Measure the performance of NCCL/RCCL operations,
performed by [nccl-tests](https://github.com/NVIDIA/nccl-tests/tree/44df0bf010dcc95e840ca0fb7466c67cff3f1f0f)
or [rccl-tests](https://github.com/ROCmSoftwarePlatform/rccl-tests/tree/dc1ad4853d7ec738387d42a75a58a98d7af00c7b).
Support the following operations currently: allreduce, allgather, broadcast, reduce, reducescatter, alltoall.

#### Metrics

| Name                                   | Unit             | Description                                                 |
|----------------------------------------|------------------|-------------------------------------------------------------|
| nccl-bw/${operation}_${msg_size}_time  | time (us)        | NCCL operation lantency with given message size.            |
| nccl-bw/${operation}_${msg_size}_algbw | bandwidth (GB/s) | NCCL operation algorithm bandwidth with given message size. |
| nccl-bw/${operation}_${msg_size}_busbw | bandwidth (GB/s) | NCCL operation bus bandwidth with given message size.       |
| rccl-bw/${operation}_${msg_size}_time  | time (us)        | RCCL operation lantency with given message size.            |
| rccl-bw/${operation}_${msg_size}_algbw | bandwidth (GB/s) | RCCL operation algorithm bandwidth with given message size. |
| rccl-bw/${operation}_${msg_size}_busbw | bandwidth (GB/s) | RCCL operation bus bandwidth with given message size.       |

### `tcp-connectivity`

#### Introduction

Test the TCP connectivity between current node and nodes in the hostfile,
performed by [tcping](https://github.com/zhengxiaowai/tcping)

#### Metrics

| Metrics                                         | Unit      | Description                                                                           |
|-------------------------------------------------|-----------|---------------------------------------------------------------------------------------|
| tcp-connectivity/${hostname/ip}_successed_count | count     | successed times of tcp connections between current node and other nodes               |
| tcp-connectivity/${hostname/ip}_failed_count    | count     | failed times of tcp connections between current node and other nodes                  |
| tcp-connectivity/${hostname/ip}_success_rate    |           | success rate (successed/total) of tcp connection between current node and other nodes |
| tcp-connectivity/${hostname/ip}_time_min        | time (ms) | mininum latency of tcp connections between current node and other nodes               |
| tcp-connectivity/${hostname/ip}_time_max        | time (ms) | maximum latency of tcp connections between current node and other nodes               |
| tcp-connectivity/${hostname/ip}_time_avg        | time (ms) | average latency of tcp connections between current node and other nodes               |

### `gpcnet-network-test` / `gpcnet-network-load-test`

#### Introduction

Distributed test, test the global network performance and congestion,
performed by [GPCNET](https://github.com/netbench/GPCNET)

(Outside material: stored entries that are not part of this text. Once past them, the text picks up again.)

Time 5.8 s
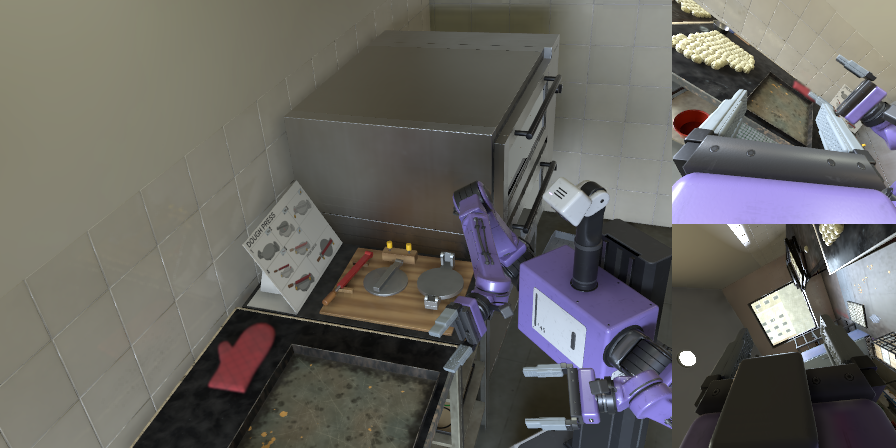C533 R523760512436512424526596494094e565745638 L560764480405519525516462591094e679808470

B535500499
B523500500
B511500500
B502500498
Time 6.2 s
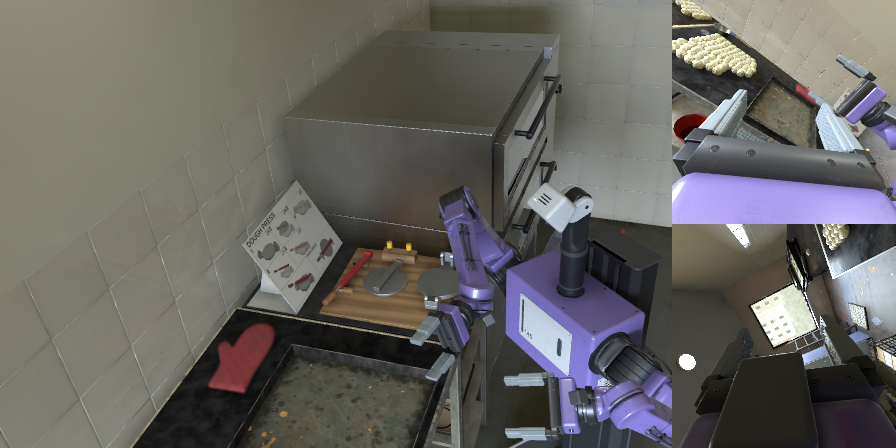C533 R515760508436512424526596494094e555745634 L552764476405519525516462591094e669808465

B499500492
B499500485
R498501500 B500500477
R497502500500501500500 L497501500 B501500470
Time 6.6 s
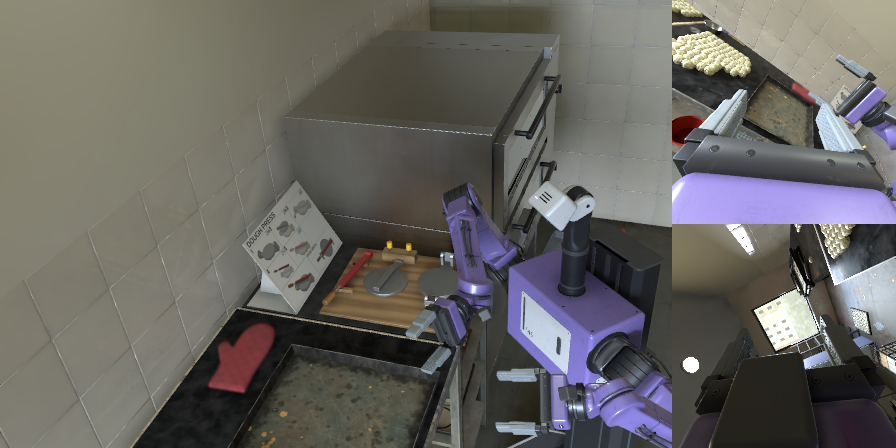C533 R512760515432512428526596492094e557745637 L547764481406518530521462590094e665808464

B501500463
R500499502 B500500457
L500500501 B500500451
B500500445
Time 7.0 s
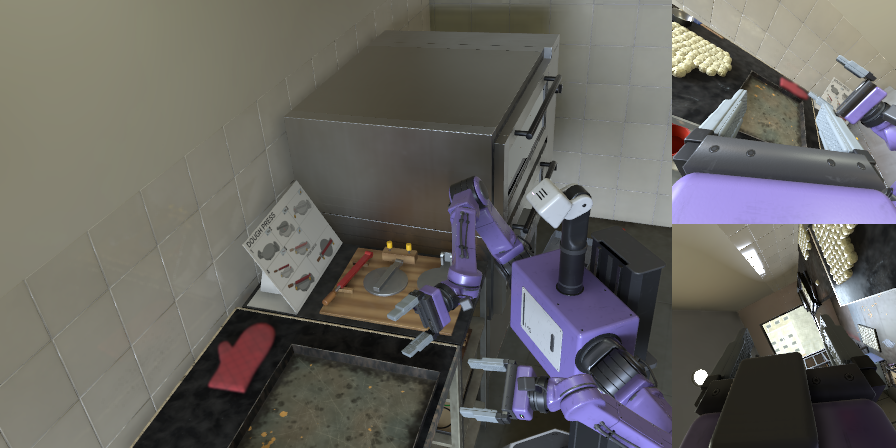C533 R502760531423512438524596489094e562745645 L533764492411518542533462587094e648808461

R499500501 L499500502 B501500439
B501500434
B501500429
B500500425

gpcnet-network-test: Full system network tests in random and natural ring, alltoall and allreduce, at least 2 nodes

gpcnet-network-load-test: Select full system network tests run with four congestors to measure network congestion or contention, at least 10 nodes

 - supporting network tests: RR Two-sided Lat (8 B), RR Get Lat (8 B), RR Two-sided BW (131072 B), RR Put BW (131072 B), RR Two-sided BW+Sync (131072 B), Nat Two-sided BW (131072 B), Multiple Allreduce (8 B), Multiple Alltoall (4096 B)
 - supporting congestors: Alltoall (4096 B), Two-sided Incast (4096 B), Put Incast (4096 B), Get Bcast (4096 B)

#### Metrics

| Metrics                                                 | Unit                   | Description                                                                                                                                                                |
|---------------------------------------------------------|------------------------|----------------------------------------------------------------------------------------------------------------------------------------------------------------------------|
| gpcnet-network-test/rr_two-sided_lat_${stat}            | time (us)              | statistical values(min, max, avg, 99%, 99.9%) obtained by all nodes use algorithm 'random ring communication pattern two-side latency' for network testing                 |
| gpcnet-network-test/rr_two-sided+sync_bw_${stat}        | bandwidth (MiB/s/rank) | fstatistical values(min, max, avg, 99%, 99.9%) obtained by all nodes use algorithm 'random ring communication pattern two-side bandwidth with barrier' for network testing |
| gpcnet-network-test/multiple_allreduce_time_${stat}     | time (us)              | statistical values(min, max, avg, 99%, 99.9%) obtained by all nodes use algorithm 'multiple allreduce bandwidth' for network testing                                       |
| gpcnet-network-test/rr_get_lat_${stat}                  | bandwidth (MiB/s/rank) | statistical values(min, max, avg, 99%, 99.9%) obtained by all nodes use algorithm 'RR GetLat (8 B)' for network testing                                                    |
| gpcnet-network-test/rr_two-sided_bw_${stat}             | bandwidth (MiB/s/rank) | statistical values(min, max, avg, 99%, 99.9%) obtained by all nodes use algorithm 'RR Two-sidedBW (131072 B)' for network testing                                          |
| gpcnet-network-test/nat_two-sided_bw_${stat}            | bandwidth (MiB/s/rank) | statistical values(min, max, avg, 99%, 99.9%) obtained by all nodes use algorithm 'Nat Two-sidedBW (131072 B)' for network testing                                         |
| gpcnet-network-test/multiple_alltoall_bw_${stat}        | bandwidth (MiB/s/rank) | statistical values(min, max, avg, 99%, 99.9%) obtained by all nodes use algorithm 'Multiple Alltoall (4096 B)' for network testing                                         |
| gpcnet-network-load-test/rr_two-sided_lat_x_${stat}     | factor (x)             | summary about congestion impact factor of the network test algorithm                                                                                                       |
| gpcnet-network-load-test/rr_two-sided+sync_bw_x_${stat} | factor (x)             | summary about congestion impact factor of the network test algorithm                                                                                                       |
| gpcnet-network-load-test/multiple_allreduce_x_${stat}   | factor (x)             | summary about congestion impact factor of the network test algorithm                                                                                                       |

### `ib-traffic`

#### Introduction

Measure the InfiniBand performance under multi nodes' traffic pattern.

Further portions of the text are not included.